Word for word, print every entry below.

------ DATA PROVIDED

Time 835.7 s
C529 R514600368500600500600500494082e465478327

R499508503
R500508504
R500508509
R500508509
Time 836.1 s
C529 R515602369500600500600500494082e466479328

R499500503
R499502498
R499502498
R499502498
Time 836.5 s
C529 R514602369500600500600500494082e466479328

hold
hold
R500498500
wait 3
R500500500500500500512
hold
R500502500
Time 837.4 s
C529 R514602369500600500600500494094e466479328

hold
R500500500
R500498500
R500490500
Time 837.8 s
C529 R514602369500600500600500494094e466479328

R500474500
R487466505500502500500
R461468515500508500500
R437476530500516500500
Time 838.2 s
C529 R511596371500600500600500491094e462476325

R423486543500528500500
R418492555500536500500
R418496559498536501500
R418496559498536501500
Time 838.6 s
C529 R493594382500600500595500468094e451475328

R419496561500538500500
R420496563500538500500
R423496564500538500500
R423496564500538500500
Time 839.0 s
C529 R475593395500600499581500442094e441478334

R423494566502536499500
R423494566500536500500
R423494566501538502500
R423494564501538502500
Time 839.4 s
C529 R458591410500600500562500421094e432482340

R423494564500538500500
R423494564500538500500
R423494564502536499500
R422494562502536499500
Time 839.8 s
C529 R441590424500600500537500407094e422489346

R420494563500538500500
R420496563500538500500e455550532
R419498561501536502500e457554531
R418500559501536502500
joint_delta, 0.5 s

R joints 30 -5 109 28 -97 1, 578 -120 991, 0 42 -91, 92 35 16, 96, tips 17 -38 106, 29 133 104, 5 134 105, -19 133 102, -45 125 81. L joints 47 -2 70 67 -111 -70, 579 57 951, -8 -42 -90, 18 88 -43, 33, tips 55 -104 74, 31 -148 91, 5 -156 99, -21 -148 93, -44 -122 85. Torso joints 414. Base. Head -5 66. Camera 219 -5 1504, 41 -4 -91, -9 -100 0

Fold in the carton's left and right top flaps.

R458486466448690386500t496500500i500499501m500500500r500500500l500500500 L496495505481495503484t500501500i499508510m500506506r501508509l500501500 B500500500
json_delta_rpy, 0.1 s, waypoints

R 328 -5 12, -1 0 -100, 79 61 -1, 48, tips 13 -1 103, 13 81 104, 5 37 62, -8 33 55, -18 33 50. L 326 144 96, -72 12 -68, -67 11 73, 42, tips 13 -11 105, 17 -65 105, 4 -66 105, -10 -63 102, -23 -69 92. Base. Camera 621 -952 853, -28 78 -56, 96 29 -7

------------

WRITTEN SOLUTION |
Time 835.7 s
C529 R514600368500600500600500494082e465478327

R499508503
R500508504
R500508509
R500508509
Time 836.1 s
C529 R515602369500600500600500494082e466479328

R499500503
R499502498
R499502498
R499502498
Time 836.5 s
C529 R514602369500600500600500494082e466479328

hold
hold
R500498500
wait 3
R500500500500500500512
hold
R500502500
Time 837.4 s
C529 R514602369500600500600500494094e466479328

hold
R500500500
R500498500
R500490500
Time 837.8 s
C529 R514602369500600500600500494094e466479328

R500474500
R487466505500502500500
R461468515500508500500
R437476530500516500500
Time 838.2 s
C529 R511596371500600500600500491094e462476325

R423486543500528500500
R418492555500536500500
R418496559498536501500
R418496559498536501500
Time 838.6 s
C529 R493594382500600500595500468094e451475328

R419496561500538500500
R420496563500538500500
R423496564500538500500
R423496564500538500500
Time 839.0 s
C529 R475593395500600499581500442094e441478334

R423494566502536499500
R423494566500536500500
R423494566501538502500
R423494564501538502500
Time 839.4 s
C529 R458591410500600500562500421094e432482340

R423494564500538500500
R423494564500538500500
R423494564502536499500
R422494562502536499500
Time 839.8 s
C529 R441590424500600500537500407094e422489346

R420494563500538500500
R420496563500538500500e455550532
R419498561501536502500e457554531
R418500559501536502500
joint_delta, 0.5 s

R joints 30 -5 109 28 -97 1, 578 -120 991, 0 42 -91, 92 35 16, 96, tips 17 -38 106, 29 133 104, 5 134 105, -19 133 102, -45 125 81. L joints 47 -2 70 67 -111 -70, 579 57 951, -8 -42 -90, 18 88 -43, 33, tips 55 -104 74, 31 -148 91, 5 -156 99, -21 -148 93, -44 -122 85. Torso joints 414. Base. Head -5 66. Camera 219 -5 1504, 41 -4 -91, -9 -100 0

Fold in the carton's left and right top flaps.

R458486466448690386500t496500500i500499501m500500500r500500500l500500500 L496495505481495503484t500501500i499508510m500506506r501508509l500501500 B500500500
json_delta_rpy, 0.1 s, waypoints

R 328 -5 12, -1 0 -100, 79 61 -1, 48, tips 13 -1 103, 13 81 104, 5 37 62, -8 33 55, -18 33 50. L 326 144 96, -72 12 -68, -67 11 73, 42, tips 13 -11 105, 17 -65 105, 4 -66 105, -10 -63 102, -23 -69 92. Base. Camera 621 -952 853, -28 78 -56, 96 29 -7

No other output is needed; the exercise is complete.